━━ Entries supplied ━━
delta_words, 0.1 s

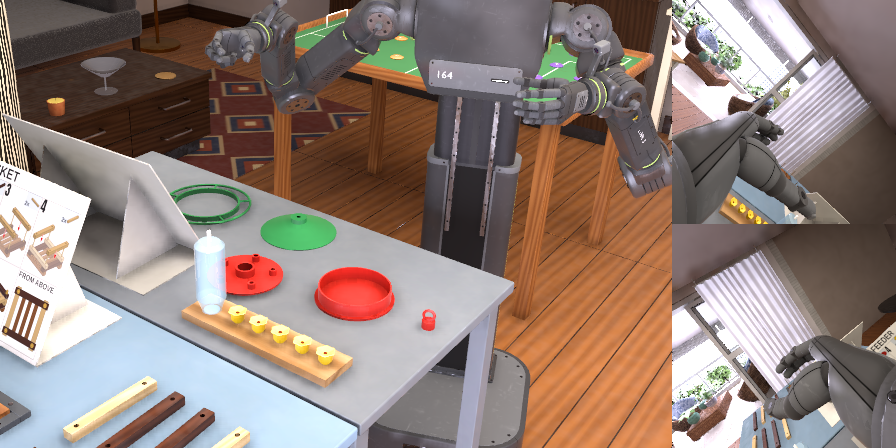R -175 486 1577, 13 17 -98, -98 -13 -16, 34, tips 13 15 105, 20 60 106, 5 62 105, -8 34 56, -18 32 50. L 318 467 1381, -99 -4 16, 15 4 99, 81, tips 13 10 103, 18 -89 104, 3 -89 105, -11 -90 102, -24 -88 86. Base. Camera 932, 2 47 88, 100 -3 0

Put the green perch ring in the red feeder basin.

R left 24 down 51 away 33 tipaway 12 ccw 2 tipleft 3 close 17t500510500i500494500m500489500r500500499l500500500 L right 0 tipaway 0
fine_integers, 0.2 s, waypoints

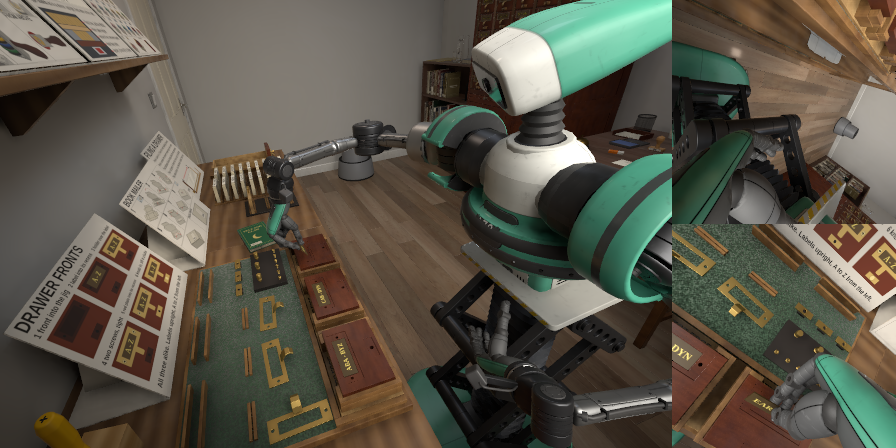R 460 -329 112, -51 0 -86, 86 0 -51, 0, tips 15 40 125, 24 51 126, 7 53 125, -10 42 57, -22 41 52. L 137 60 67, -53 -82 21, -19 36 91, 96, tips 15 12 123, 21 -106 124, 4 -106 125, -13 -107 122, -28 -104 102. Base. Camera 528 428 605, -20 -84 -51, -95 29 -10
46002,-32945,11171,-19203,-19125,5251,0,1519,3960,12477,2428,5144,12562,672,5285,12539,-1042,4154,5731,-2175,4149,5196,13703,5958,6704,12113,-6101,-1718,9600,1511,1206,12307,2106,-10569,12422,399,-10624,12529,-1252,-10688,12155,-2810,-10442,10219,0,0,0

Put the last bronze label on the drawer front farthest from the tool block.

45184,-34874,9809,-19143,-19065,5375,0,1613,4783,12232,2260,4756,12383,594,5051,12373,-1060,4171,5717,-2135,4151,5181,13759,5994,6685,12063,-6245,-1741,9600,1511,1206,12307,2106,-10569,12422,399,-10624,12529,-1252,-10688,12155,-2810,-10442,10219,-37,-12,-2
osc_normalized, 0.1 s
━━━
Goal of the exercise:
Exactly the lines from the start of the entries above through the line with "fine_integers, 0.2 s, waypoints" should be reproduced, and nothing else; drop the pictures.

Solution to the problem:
delta_words, 0.1 s

R -175 486 1577, 13 17 -98, -98 -13 -16, 34, tips 13 15 105, 20 60 106, 5 62 105, -8 34 56, -18 32 50. L 318 467 1381, -99 -4 16, 15 4 99, 81, tips 13 10 103, 18 -89 104, 3 -89 105, -11 -90 102, -24 -88 86. Base. Camera 932, 2 47 88, 100 -3 0

Put the green perch ring in the red feeder basin.

R left 24 down 51 away 33 tipaway 12 ccw 2 tipleft 3 close 17t500510500i500494500m500489500r500500499l500500500 L right 0 tipaway 0
fine_integers, 0.2 s, waypoints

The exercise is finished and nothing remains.